To say that the investigative acts of the 1/6 Committee are radical is a wild understatement. Along with serving subpoenas on four former Trump officials, they have also served subpoenas on eleven private citizens: people selected for interrogation precisely because they exercised their Constitutional right of free assembly by applying for and receiving a permit to hold a protest on January 6 opposing certification of the 2020 election.
When the Select 1/6 Committee recently boasted of these subpoenas in its press release, it made clear what methodology it used for selecting who it was targeting: “The committee used permit paperwork for the Jan. 6 rally to identify other individuals involved in organizing.” In other words, any citizen whose name appeared on permit applications to protest was targeted for that reason alone. The committee’s stated goal is “to collect information from them and their associated entities on the planning, organization, and funding of those events”: to haul citizens before Congress to interrogate them on their constitutionally protected right to assemble and protest and probe their political beliefs and associations:


List of 11 private citizens who received subpoenas from the 1/6 Congressional Committee for deposition testimony and records
Even worse are the so-called “preservation notices” which the committee secretly issued to dozens if not hundreds of telecoms, email and cell phone providers, and other social media platforms (including Twitter and Parler), ordering those companies to retain extremely invasive data regarding the communications and physical activities of more than 100 citizens, with the obvious intent to allow the committee to subpoena those documents. The communications and physical movement data sought by the committee begins in April, 2020 — nine months before the 1/6 riot. The committee refuses to make public the list of individuals it is targeting with these sweeping third-party subpoenas, but on the list are what CNN calls “many members of Congress,” along with dozens of private citizens involved in obtaining the permit to protest and then promoting and planning the gathering on social media.

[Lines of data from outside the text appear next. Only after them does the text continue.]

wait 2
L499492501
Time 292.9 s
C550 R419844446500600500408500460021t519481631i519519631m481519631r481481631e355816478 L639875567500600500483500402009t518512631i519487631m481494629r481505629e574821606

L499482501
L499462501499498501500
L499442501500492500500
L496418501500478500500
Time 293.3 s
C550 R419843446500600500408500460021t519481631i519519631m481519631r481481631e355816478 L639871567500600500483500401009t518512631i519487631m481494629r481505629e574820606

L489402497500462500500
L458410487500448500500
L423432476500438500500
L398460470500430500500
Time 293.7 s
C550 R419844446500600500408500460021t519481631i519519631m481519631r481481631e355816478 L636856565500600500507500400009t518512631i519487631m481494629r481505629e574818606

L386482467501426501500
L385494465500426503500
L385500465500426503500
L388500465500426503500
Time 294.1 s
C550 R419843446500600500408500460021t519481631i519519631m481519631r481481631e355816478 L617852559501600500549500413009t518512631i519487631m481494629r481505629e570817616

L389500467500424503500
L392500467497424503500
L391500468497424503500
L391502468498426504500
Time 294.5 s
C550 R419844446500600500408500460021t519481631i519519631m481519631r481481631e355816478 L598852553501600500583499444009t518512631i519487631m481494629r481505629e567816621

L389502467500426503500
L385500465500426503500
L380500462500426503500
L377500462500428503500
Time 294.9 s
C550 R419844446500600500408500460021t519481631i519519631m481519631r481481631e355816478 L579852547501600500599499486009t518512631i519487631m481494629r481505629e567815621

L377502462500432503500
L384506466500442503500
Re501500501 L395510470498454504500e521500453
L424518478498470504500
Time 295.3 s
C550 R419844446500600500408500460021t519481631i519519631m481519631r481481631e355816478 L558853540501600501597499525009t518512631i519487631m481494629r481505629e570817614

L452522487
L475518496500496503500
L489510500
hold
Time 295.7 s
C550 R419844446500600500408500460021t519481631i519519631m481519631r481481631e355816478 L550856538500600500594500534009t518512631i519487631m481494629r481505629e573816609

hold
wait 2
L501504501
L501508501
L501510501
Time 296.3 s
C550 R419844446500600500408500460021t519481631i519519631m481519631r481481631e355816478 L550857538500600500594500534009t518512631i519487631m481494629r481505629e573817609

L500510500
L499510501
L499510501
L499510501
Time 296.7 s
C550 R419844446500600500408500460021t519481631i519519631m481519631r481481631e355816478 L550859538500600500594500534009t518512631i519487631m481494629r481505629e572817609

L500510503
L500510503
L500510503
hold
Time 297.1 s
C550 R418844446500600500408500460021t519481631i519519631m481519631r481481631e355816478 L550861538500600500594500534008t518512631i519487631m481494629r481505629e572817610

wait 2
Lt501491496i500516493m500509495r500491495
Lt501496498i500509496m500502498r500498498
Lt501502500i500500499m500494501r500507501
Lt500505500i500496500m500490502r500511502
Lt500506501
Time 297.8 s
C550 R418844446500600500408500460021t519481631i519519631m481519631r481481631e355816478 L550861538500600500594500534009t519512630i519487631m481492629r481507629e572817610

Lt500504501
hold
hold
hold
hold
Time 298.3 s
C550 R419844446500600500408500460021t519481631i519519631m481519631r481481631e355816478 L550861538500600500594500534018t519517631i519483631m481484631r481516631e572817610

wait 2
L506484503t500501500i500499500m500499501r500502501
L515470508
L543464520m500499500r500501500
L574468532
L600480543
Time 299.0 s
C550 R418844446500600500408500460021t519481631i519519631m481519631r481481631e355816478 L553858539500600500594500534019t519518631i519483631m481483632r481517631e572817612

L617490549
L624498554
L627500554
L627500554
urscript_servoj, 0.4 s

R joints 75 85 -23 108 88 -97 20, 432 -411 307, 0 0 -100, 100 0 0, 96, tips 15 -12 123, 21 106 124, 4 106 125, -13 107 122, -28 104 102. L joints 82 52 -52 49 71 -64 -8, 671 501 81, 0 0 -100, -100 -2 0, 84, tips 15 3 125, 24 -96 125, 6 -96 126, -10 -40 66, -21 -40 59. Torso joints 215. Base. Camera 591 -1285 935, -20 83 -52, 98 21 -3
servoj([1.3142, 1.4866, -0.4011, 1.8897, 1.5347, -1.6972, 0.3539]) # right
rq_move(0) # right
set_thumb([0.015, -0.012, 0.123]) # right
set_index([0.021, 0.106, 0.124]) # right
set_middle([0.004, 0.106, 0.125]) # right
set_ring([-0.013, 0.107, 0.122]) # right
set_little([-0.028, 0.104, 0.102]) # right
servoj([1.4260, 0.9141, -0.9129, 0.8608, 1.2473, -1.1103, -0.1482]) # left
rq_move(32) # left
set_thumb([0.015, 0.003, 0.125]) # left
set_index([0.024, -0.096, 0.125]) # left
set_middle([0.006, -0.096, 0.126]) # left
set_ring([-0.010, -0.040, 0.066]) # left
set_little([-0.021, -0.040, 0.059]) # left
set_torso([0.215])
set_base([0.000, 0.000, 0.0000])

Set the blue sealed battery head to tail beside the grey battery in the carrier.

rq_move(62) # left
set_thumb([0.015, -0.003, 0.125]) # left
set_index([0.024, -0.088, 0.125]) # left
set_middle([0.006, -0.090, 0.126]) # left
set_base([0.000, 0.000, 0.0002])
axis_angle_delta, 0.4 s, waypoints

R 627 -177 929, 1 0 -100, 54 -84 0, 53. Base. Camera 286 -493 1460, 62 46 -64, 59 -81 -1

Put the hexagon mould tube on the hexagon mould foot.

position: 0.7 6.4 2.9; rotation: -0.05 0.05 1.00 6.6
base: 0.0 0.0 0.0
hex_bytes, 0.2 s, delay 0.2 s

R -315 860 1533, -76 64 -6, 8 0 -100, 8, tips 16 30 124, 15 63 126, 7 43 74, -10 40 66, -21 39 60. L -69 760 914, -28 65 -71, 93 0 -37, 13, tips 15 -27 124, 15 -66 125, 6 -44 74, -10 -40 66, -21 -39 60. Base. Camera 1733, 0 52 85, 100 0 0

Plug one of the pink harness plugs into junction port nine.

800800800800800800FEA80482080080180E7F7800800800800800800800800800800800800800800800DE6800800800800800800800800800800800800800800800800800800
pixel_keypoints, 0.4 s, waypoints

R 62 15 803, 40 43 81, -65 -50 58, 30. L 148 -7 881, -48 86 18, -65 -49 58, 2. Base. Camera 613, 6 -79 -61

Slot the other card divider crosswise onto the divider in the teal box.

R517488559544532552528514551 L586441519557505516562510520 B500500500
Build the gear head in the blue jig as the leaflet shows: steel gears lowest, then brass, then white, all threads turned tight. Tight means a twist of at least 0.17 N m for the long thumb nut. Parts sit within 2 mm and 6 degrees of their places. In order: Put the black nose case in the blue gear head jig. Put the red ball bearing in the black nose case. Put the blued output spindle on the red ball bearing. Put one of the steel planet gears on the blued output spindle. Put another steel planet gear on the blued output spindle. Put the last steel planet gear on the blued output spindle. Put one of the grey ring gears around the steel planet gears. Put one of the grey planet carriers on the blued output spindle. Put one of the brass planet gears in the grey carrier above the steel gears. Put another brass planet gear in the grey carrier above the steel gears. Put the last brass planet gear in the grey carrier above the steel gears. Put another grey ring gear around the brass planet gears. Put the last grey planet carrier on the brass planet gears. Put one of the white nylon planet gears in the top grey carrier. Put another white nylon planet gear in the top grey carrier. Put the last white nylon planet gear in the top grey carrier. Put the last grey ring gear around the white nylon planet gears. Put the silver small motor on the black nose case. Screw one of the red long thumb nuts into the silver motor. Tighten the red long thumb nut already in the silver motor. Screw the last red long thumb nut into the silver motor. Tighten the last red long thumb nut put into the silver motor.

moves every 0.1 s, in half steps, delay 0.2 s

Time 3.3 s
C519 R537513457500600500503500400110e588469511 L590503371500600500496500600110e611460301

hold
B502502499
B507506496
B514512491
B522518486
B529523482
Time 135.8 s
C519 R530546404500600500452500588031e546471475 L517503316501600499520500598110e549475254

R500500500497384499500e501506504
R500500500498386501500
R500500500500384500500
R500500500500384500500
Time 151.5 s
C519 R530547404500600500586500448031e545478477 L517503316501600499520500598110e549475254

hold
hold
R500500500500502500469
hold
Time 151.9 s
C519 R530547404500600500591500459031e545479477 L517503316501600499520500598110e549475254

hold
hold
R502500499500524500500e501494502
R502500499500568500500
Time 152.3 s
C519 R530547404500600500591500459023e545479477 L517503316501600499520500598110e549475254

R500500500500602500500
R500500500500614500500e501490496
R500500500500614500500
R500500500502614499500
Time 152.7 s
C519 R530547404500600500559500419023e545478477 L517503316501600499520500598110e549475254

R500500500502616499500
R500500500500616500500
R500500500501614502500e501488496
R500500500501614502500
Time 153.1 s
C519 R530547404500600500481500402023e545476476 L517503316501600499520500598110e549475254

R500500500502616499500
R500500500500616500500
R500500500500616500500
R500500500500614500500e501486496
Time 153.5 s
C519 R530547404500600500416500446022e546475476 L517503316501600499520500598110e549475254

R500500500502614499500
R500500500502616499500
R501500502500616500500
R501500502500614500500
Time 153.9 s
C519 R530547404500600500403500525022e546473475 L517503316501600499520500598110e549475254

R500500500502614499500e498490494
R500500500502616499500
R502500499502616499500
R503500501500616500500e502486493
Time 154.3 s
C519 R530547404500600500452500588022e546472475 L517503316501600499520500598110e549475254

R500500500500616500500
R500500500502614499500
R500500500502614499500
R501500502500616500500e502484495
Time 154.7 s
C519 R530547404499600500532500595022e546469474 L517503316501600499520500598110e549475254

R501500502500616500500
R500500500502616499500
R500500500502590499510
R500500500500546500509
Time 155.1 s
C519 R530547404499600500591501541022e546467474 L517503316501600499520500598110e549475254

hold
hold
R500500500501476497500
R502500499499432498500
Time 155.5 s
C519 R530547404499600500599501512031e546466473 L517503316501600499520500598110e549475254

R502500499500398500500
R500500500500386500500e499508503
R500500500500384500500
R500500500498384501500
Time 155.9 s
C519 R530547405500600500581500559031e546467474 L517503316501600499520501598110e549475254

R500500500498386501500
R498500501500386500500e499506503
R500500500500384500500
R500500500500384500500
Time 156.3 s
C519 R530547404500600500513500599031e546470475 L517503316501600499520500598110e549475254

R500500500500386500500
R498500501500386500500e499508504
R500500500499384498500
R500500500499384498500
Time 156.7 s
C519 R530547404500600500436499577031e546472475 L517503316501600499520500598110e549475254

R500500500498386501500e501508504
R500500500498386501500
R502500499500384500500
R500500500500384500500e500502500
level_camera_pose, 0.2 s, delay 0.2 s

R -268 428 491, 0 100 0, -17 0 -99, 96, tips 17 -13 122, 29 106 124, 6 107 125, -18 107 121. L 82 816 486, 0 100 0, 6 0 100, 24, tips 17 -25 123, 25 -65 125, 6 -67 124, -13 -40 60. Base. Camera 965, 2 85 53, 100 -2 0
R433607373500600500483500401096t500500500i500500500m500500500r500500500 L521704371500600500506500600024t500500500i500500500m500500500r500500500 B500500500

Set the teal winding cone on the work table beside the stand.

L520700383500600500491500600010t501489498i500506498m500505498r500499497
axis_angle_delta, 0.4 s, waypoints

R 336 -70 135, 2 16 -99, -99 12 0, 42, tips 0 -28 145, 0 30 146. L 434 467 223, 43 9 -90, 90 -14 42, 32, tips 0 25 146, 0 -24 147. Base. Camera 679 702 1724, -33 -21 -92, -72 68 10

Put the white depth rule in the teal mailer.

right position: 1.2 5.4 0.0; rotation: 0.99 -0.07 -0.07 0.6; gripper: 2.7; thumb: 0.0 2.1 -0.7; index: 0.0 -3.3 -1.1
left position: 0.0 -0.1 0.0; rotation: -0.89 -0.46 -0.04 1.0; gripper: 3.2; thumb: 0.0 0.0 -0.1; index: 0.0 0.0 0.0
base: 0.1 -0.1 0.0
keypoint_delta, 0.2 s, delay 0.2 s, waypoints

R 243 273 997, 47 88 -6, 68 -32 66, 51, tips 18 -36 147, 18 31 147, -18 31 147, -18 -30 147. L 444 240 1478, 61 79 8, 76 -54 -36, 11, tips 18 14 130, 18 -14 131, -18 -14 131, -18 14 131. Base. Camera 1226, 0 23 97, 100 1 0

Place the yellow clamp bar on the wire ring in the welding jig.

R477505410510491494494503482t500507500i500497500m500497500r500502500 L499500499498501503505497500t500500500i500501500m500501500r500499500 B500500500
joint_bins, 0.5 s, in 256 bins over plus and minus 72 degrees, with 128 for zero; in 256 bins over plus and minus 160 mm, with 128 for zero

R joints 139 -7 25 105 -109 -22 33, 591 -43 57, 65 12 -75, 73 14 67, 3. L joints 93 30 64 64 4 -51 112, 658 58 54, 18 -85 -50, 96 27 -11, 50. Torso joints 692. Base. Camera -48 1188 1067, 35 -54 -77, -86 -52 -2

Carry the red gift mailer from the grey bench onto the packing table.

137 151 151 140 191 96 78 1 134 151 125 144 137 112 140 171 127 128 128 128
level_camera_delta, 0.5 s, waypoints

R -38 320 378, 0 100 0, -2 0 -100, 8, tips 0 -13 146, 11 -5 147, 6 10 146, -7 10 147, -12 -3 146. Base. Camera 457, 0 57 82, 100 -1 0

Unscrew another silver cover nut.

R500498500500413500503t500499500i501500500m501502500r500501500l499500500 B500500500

What makes these secret notices especially pernicious is that the committee requested that these companies not notify their customers that the committee has demanded the preservation of their data. The committee knows it lacks the power to impose a “gag order” on these companies to prevent them from notifying their users that they received the precursor to a subpoena: a power the FBI in conjunction with courts does have. So they are relying instead on “voluntary compliance” with the gag order request, accompanied by the thuggish threat that any companies refusing to voluntarily comply risk the public relations harm of appearing to be obstructing the committee’s investigation and, worse, protecting the 1/6 “insurrectionists.”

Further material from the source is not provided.